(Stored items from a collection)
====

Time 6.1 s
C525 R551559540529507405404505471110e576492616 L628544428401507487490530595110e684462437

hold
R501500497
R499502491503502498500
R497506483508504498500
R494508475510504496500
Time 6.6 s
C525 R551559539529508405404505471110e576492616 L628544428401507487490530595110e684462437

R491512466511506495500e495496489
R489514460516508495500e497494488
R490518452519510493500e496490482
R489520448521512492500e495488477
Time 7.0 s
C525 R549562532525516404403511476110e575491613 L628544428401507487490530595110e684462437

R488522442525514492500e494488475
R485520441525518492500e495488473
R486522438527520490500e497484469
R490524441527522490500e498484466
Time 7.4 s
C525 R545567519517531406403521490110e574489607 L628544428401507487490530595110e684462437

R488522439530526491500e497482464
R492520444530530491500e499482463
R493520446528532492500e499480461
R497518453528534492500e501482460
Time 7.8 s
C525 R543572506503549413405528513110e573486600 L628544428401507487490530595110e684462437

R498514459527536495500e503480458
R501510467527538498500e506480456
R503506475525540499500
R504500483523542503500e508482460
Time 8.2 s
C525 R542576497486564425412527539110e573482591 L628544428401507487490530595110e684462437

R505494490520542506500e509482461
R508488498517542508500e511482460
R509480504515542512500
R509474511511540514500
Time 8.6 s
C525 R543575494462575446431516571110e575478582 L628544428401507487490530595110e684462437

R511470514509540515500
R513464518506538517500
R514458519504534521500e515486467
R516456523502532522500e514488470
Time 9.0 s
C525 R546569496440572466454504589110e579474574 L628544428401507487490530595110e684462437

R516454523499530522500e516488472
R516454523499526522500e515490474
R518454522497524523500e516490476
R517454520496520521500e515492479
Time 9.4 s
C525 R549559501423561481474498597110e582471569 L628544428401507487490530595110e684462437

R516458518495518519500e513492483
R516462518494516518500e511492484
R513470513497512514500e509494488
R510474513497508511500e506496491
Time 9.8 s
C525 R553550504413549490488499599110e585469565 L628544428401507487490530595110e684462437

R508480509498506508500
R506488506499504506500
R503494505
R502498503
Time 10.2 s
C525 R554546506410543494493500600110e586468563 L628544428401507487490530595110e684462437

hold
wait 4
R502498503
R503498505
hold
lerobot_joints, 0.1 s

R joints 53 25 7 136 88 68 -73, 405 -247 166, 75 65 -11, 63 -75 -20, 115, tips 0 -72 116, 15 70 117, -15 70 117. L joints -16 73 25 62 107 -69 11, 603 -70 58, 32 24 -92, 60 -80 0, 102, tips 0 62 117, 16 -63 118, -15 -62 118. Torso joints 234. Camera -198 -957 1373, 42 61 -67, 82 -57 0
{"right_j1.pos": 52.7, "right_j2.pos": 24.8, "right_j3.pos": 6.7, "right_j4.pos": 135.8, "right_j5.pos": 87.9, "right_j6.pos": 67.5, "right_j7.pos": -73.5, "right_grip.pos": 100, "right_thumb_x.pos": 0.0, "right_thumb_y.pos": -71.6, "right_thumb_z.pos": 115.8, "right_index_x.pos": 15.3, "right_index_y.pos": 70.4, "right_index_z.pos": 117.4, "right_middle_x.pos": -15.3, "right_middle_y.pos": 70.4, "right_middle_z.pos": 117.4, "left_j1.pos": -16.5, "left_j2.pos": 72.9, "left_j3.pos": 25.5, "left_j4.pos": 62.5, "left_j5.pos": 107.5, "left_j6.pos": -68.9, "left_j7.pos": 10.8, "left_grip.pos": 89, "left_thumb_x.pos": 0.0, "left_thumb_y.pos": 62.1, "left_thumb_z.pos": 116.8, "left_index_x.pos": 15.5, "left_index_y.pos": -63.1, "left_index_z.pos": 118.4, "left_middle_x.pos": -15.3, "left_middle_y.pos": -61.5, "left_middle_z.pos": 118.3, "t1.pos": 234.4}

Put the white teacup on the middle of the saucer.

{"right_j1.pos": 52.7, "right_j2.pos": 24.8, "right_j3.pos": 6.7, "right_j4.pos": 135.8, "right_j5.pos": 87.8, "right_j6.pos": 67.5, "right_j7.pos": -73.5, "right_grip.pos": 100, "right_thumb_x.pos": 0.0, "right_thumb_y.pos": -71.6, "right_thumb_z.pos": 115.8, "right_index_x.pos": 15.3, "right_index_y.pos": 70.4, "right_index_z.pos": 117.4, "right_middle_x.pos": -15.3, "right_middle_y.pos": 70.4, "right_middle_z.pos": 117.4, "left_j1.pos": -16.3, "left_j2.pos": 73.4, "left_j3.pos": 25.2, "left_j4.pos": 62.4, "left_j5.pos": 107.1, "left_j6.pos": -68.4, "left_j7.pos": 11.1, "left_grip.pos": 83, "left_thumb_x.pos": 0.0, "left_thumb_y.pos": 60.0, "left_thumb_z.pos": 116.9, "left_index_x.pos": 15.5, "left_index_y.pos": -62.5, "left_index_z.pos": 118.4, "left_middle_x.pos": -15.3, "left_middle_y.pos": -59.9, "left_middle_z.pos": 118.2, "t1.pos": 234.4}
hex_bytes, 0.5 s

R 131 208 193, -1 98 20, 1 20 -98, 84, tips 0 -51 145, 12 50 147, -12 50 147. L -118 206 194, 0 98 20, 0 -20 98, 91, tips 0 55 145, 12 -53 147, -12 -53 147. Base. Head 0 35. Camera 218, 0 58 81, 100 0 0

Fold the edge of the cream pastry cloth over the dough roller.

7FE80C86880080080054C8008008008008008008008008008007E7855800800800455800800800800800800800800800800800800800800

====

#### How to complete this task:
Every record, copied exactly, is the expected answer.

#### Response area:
Time 6.1 s
C525 R551559540529507405404505471110e576492616 L628544428401507487490530595110e684462437

hold
R501500497
R499502491503502498500
R497506483508504498500
R494508475510504496500
Time 6.6 s
C525 R551559539529508405404505471110e576492616 L628544428401507487490530595110e684462437

R491512466511506495500e495496489
R489514460516508495500e497494488
R490518452519510493500e496490482
R489520448521512492500e495488477
Time 7.0 s
C525 R549562532525516404403511476110e575491613 L628544428401507487490530595110e684462437

R488522442525514492500e494488475
R485520441525518492500e495488473
R486522438527520490500e497484469
R490524441527522490500e498484466
Time 7.4 s
C525 R545567519517531406403521490110e574489607 L628544428401507487490530595110e684462437

R488522439530526491500e497482464
R492520444530530491500e499482463
R493520446528532492500e499480461
R497518453528534492500e501482460
Time 7.8 s
C525 R543572506503549413405528513110e573486600 L628544428401507487490530595110e684462437

R498514459527536495500e503480458
R501510467527538498500e506480456
R503506475525540499500
R504500483523542503500e508482460
Time 8.2 s
C525 R542576497486564425412527539110e573482591 L628544428401507487490530595110e684462437

R505494490520542506500e509482461
R508488498517542508500e511482460
R509480504515542512500
R509474511511540514500
Time 8.6 s
C525 R543575494462575446431516571110e575478582 L628544428401507487490530595110e684462437

R511470514509540515500
R513464518506538517500
R514458519504534521500e515486467
R516456523502532522500e514488470
Time 9.0 s
C525 R546569496440572466454504589110e579474574 L628544428401507487490530595110e684462437

R516454523499530522500e516488472
R516454523499526522500e515490474
R518454522497524523500e516490476
R517454520496520521500e515492479
Time 9.4 s
C525 R549559501423561481474498597110e582471569 L628544428401507487490530595110e684462437

R516458518495518519500e513492483
R516462518494516518500e511492484
R513470513497512514500e509494488
R510474513497508511500e506496491
Time 9.8 s
C525 R553550504413549490488499599110e585469565 L628544428401507487490530595110e684462437

R508480509498506508500
R506488506499504506500
R503494505
R502498503
Time 10.2 s
C525 R554546506410543494493500600110e586468563 L628544428401507487490530595110e684462437

hold
wait 4
R502498503
R503498505
hold
lerobot_joints, 0.1 s

R joints 53 25 7 136 88 68 -73, 405 -247 166, 75 65 -11, 63 -75 -20, 115, tips 0 -72 116, 15 70 117, -15 70 117. L joints -16 73 25 62 107 -69 11, 603 -70 58, 32 24 -92, 60 -80 0, 102, tips 0 62 117, 16 -63 118, -15 -62 118. Torso joints 234. Camera -198 -957 1373, 42 61 -67, 82 -57 0
{"right_j1.pos": 52.7, "right_j2.pos": 24.8, "right_j3.pos": 6.7, "right_j4.pos": 135.8, "right_j5.pos": 87.9, "right_j6.pos": 67.5, "right_j7.pos": -73.5, "right_grip.pos": 100, "right_thumb_x.pos": 0.0, "right_thumb_y.pos": -71.6, "right_thumb_z.pos": 115.8, "right_index_x.pos": 15.3, "right_index_y.pos": 70.4, "right_index_z.pos": 117.4, "right_middle_x.pos": -15.3, "right_middle_y.pos": 70.4, "right_middle_z.pos": 117.4, "left_j1.pos": -16.5, "left_j2.pos": 72.9, "left_j3.pos": 25.5, "left_j4.pos": 62.5, "left_j5.pos": 107.5, "left_j6.pos": -68.9, "left_j7.pos": 10.8, "left_grip.pos": 89, "left_thumb_x.pos": 0.0, "left_thumb_y.pos": 62.1, "left_thumb_z.pos": 116.8, "left_index_x.pos": 15.5, "left_index_y.pos": -63.1, "left_index_z.pos": 118.4, "left_middle_x.pos": -15.3, "left_middle_y.pos": -61.5, "left_middle_z.pos": 118.3, "t1.pos": 234.4}

Put the white teacup on the middle of the saucer.

{"right_j1.pos": 52.7, "right_j2.pos": 24.8, "right_j3.pos": 6.7, "right_j4.pos": 135.8, "right_j5.pos": 87.8, "right_j6.pos": 67.5, "right_j7.pos": -73.5, "right_grip.pos": 100, "right_thumb_x.pos": 0.0, "right_thumb_y.pos": -71.6, "right_thumb_z.pos": 115.8, "right_index_x.pos": 15.3, "right_index_y.pos": 70.4, "right_index_z.pos": 117.4, "right_middle_x.pos": -15.3, "right_middle_y.pos": 70.4, "right_middle_z.pos": 117.4, "left_j1.pos": -16.3, "left_j2.pos": 73.4, "left_j3.pos": 25.2, "left_j4.pos": 62.4, "left_j5.pos": 107.1, "left_j6.pos": -68.4, "left_j7.pos": 11.1, "left_grip.pos": 83, "left_thumb_x.pos": 0.0, "left_thumb_y.pos": 60.0, "left_thumb_z.pos": 116.9, "left_index_x.pos": 15.5, "left_index_y.pos": -62.5, "left_index_z.pos": 118.4, "left_middle_x.pos": -15.3, "left_middle_y.pos": -59.9, "left_middle_z.pos": 118.2, "t1.pos": 234.4}
hex_bytes, 0.5 s

R 131 208 193, -1 98 20, 1 20 -98, 84, tips 0 -51 145, 12 50 147, -12 50 147. L -118 206 194, 0 98 20, 0 -20 98, 91, tips 0 55 145, 12 -53 147, -12 -53 147. Base. Head 0 35. Camera 218, 0 58 81, 100 0 0

Fold the edge of the cream pastry cloth over the dough roller.

7FE80C86880080080054C8008008008008008008008008008007E7855800800800455800800800800800800800800800800800800800800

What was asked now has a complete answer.